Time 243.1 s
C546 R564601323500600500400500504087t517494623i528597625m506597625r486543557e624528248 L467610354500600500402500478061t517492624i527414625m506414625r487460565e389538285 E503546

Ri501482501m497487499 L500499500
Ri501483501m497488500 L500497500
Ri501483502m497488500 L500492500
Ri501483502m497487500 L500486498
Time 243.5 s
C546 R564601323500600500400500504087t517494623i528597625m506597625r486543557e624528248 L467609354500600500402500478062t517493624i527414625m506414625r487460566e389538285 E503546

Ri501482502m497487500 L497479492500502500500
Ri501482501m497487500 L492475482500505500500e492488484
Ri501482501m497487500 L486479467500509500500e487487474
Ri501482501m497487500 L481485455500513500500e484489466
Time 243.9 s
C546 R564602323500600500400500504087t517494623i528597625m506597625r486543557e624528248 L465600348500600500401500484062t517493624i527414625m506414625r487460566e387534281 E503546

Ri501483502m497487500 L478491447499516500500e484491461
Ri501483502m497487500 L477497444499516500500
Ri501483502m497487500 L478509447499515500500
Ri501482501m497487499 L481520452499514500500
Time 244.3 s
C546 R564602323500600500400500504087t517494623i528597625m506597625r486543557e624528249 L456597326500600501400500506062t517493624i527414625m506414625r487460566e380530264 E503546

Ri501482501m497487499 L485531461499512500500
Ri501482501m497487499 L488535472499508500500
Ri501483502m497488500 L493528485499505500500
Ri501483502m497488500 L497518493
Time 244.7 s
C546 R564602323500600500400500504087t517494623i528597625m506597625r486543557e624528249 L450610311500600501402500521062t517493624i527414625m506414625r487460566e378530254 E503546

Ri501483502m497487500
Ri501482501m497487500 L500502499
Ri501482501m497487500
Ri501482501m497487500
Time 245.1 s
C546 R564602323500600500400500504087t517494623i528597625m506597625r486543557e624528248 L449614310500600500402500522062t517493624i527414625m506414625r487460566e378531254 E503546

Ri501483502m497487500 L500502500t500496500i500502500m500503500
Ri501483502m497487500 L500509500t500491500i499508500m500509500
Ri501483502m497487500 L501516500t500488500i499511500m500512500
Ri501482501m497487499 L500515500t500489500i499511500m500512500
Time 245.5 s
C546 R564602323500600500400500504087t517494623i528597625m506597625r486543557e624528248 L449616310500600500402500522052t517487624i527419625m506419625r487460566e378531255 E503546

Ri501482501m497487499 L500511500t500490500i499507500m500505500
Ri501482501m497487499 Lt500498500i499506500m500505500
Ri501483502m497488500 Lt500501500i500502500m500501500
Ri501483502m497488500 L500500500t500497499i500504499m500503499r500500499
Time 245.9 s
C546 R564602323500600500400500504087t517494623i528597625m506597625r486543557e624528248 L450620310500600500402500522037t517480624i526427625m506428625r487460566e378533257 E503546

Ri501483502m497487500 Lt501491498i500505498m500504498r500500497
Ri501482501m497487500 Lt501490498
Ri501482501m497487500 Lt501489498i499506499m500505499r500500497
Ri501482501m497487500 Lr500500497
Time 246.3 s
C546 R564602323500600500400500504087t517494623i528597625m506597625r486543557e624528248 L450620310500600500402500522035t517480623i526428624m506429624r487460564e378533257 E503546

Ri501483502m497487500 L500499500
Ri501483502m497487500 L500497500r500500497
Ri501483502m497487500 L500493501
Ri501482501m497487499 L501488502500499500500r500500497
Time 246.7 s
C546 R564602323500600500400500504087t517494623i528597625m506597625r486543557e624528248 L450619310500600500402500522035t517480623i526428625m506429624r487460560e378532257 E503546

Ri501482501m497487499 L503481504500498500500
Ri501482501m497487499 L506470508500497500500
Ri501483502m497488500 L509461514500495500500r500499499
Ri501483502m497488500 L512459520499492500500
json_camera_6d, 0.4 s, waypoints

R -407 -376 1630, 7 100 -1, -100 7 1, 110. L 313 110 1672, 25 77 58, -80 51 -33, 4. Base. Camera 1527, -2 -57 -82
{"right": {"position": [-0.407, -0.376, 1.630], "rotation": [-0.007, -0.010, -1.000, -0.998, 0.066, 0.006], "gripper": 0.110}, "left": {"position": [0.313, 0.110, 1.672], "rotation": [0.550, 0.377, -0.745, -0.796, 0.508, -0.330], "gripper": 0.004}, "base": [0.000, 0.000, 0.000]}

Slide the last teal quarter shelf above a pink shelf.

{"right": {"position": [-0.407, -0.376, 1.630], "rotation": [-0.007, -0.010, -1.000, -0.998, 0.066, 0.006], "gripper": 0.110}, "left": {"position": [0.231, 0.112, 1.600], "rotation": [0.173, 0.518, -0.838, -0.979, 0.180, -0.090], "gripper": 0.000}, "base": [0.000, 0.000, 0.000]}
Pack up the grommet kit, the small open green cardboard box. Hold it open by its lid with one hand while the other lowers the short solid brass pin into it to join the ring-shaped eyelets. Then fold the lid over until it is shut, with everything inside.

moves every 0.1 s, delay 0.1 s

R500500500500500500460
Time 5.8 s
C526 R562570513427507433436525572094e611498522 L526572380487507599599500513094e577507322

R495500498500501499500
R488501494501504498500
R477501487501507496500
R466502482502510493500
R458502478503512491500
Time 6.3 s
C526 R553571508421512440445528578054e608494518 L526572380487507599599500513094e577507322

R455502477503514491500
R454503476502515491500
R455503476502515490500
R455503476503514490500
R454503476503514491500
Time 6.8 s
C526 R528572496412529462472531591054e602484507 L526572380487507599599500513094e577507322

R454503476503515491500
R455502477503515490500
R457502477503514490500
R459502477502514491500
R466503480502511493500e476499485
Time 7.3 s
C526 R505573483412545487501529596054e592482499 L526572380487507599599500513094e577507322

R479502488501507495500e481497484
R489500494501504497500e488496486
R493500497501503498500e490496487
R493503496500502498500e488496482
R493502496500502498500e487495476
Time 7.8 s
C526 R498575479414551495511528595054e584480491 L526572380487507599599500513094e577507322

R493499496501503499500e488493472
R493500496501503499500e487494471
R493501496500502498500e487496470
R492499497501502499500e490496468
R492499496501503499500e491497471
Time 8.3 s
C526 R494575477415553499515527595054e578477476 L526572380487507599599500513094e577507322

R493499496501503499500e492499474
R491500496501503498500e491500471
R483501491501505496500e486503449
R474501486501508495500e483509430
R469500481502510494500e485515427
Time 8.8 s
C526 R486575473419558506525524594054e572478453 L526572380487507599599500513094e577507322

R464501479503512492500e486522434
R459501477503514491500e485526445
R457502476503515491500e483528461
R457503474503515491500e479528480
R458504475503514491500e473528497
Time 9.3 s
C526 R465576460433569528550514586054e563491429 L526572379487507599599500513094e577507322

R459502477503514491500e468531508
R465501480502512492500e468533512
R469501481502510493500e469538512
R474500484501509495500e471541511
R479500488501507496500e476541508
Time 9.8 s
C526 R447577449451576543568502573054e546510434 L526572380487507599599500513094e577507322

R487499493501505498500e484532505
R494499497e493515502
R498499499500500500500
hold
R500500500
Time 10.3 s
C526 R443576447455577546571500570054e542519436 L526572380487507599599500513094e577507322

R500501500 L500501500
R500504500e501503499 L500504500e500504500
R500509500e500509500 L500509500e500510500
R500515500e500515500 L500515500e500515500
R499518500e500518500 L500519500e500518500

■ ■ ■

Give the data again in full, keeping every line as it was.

Time 243.1 s
C546 R564601323500600500400500504087t517494623i528597625m506597625r486543557e624528248 L467610354500600500402500478061t517492624i527414625m506414625r487460565e389538285 E503546

Ri501482501m497487499 L500499500
Ri501483501m497488500 L500497500
Ri501483502m497488500 L500492500
Ri501483502m497487500 L500486498
Time 243.5 s
C546 R564601323500600500400500504087t517494623i528597625m506597625r486543557e624528248 L467609354500600500402500478062t517493624i527414625m506414625r487460566e389538285 E503546

Ri501482502m497487500 L497479492500502500500
Ri501482501m497487500 L492475482500505500500e492488484
Ri501482501m497487500 L486479467500509500500e487487474
Ri501482501m497487500 L481485455500513500500e484489466
Time 243.9 s
C546 R564602323500600500400500504087t517494623i528597625m506597625r486543557e624528248 L465600348500600500401500484062t517493624i527414625m506414625r487460566e387534281 E503546

Ri501483502m497487500 L478491447499516500500e484491461
Ri501483502m497487500 L477497444499516500500
Ri501483502m497487500 L478509447499515500500
Ri501482501m497487499 L481520452499514500500
Time 244.3 s
C546 R564602323500600500400500504087t517494623i528597625m506597625r486543557e624528249 L456597326500600501400500506062t517493624i527414625m506414625r487460566e380530264 E503546

Ri501482501m497487499 L485531461499512500500
Ri501482501m497487499 L488535472499508500500
Ri501483502m497488500 L493528485499505500500
Ri501483502m497488500 L497518493
Time 244.7 s
C546 R564602323500600500400500504087t517494623i528597625m506597625r486543557e624528249 L450610311500600501402500521062t517493624i527414625m506414625r487460566e378530254 E503546

Ri501483502m497487500
Ri501482501m497487500 L500502499
Ri501482501m497487500
Ri501482501m497487500
Time 245.1 s
C546 R564602323500600500400500504087t517494623i528597625m506597625r486543557e624528248 L449614310500600500402500522062t517493624i527414625m506414625r487460566e378531254 E503546

Ri501483502m497487500 L500502500t500496500i500502500m500503500
Ri501483502m497487500 L500509500t500491500i499508500m500509500
Ri501483502m497487500 L501516500t500488500i499511500m500512500
Ri501482501m497487499 L500515500t500489500i499511500m500512500
Time 245.5 s
C546 R564602323500600500400500504087t517494623i528597625m506597625r486543557e624528248 L449616310500600500402500522052t517487624i527419625m506419625r487460566e378531255 E503546

Ri501482501m497487499 L500511500t500490500i499507500m500505500
Ri501482501m497487499 Lt500498500i499506500m500505500
Ri501483502m497488500 Lt500501500i500502500m500501500
Ri501483502m497488500 L500500500t500497499i500504499m500503499r500500499
Time 245.9 s
C546 R564602323500600500400500504087t517494623i528597625m506597625r486543557e624528248 L450620310500600500402500522037t517480624i526427625m506428625r487460566e378533257 E503546

Ri501483502m497487500 Lt501491498i500505498m500504498r500500497
Ri501482501m497487500 Lt501490498
Ri501482501m497487500 Lt501489498i499506499m500505499r500500497
Ri501482501m497487500 Lr500500497
Time 246.3 s
C546 R564602323500600500400500504087t517494623i528597625m506597625r486543557e624528248 L450620310500600500402500522035t517480623i526428624m506429624r487460564e378533257 E503546

Ri501483502m497487500 L500499500
Ri501483502m497487500 L500497500r500500497
Ri501483502m497487500 L500493501
Ri501482501m497487499 L501488502500499500500r500500497
Time 246.7 s
C546 R564602323500600500400500504087t517494623i528597625m506597625r486543557e624528248 L450619310500600500402500522035t517480623i526428625m506429624r487460560e378532257 E503546

Ri501482501m497487499 L503481504500498500500
Ri501482501m497487499 L506470508500497500500
Ri501483502m497488500 L509461514500495500500r500499499
Ri501483502m497488500 L512459520499492500500
json_camera_6d, 0.4 s, waypoints

R -407 -376 1630, 7 100 -1, -100 7 1, 110. L 313 110 1672, 25 77 58, -80 51 -33, 4. Base. Camera 1527, -2 -57 -82
{"right": {"position": [-0.407, -0.376, 1.630], "rotation": [-0.007, -0.010, -1.000, -0.998, 0.066, 0.006], "gripper": 0.110}, "left": {"position": [0.313, 0.110, 1.672], "rotation": [0.550, 0.377, -0.745, -0.796, 0.508, -0.330], "gripper": 0.004}, "base": [0.000, 0.000, 0.000]}

Slide the last teal quarter shelf above a pink shelf.

{"right": {"position": [-0.407, -0.376, 1.630], "rotation": [-0.007, -0.010, -1.000, -0.998, 0.066, 0.006], "gripper": 0.110}, "left": {"position": [0.231, 0.112, 1.600], "rotation": [0.173, 0.518, -0.838, -0.979, 0.180, -0.090], "gripper": 0.000}, "base": [0.000, 0.000, 0.000]}
Pack up the grommet kit, the small open green cardboard box. Hold it open by its lid with one hand while the other lowers the short solid brass pin into it to join the ring-shaped eyelets. Then fold the lid over until it is shut, with everything inside.

moves every 0.1 s, delay 0.1 s

R500500500500500500460
Time 5.8 s
C526 R562570513427507433436525572094e611498522 L526572380487507599599500513094e577507322

R495500498500501499500
R488501494501504498500
R477501487501507496500
R466502482502510493500
R458502478503512491500
Time 6.3 s
C526 R553571508421512440445528578054e608494518 L526572380487507599599500513094e577507322

R455502477503514491500
R454503476502515491500
R455503476502515490500
R455503476503514490500
R454503476503514491500
Time 6.8 s
C526 R528572496412529462472531591054e602484507 L526572380487507599599500513094e577507322

R454503476503515491500
R455502477503515490500
R457502477503514490500
R459502477502514491500
R466503480502511493500e476499485
Time 7.3 s
C526 R505573483412545487501529596054e592482499 L526572380487507599599500513094e577507322

R479502488501507495500e481497484
R489500494501504497500e488496486
R493500497501503498500e490496487
R493503496500502498500e488496482
R493502496500502498500e487495476
Time 7.8 s
C526 R498575479414551495511528595054e584480491 L526572380487507599599500513094e577507322

R493499496501503499500e488493472
R493500496501503499500e487494471
R493501496500502498500e487496470
R492499497501502499500e490496468
R492499496501503499500e491497471
Time 8.3 s
C526 R494575477415553499515527595054e578477476 L526572380487507599599500513094e577507322

R493499496501503499500e492499474
R491500496501503498500e491500471
R483501491501505496500e486503449
R474501486501508495500e483509430
R469500481502510494500e485515427
Time 8.8 s
C526 R486575473419558506525524594054e572478453 L526572380487507599599500513094e577507322

R464501479503512492500e486522434
R459501477503514491500e485526445
R457502476503515491500e483528461
R457503474503515491500e479528480
R458504475503514491500e473528497
Time 9.3 s
C526 R465576460433569528550514586054e563491429 L526572379487507599599500513094e577507322

R459502477503514491500e468531508
R465501480502512492500e468533512
R469501481502510493500e469538512
R474500484501509495500e471541511
R479500488501507496500e476541508
Time 9.8 s
C526 R447577449451576543568502573054e546510434 L526572380487507599599500513094e577507322

R487499493501505498500e484532505
R494499497e493515502
R498499499500500500500
hold
R500500500
Time 10.3 s
C526 R443576447455577546571500570054e542519436 L526572380487507599599500513094e577507322

R500501500 L500501500
R500504500e501503499 L500504500e500504500
R500509500e500509500 L500509500e500510500
R500515500e500515500 L500515500e500515500
R499518500e500518500 L500519500e500518500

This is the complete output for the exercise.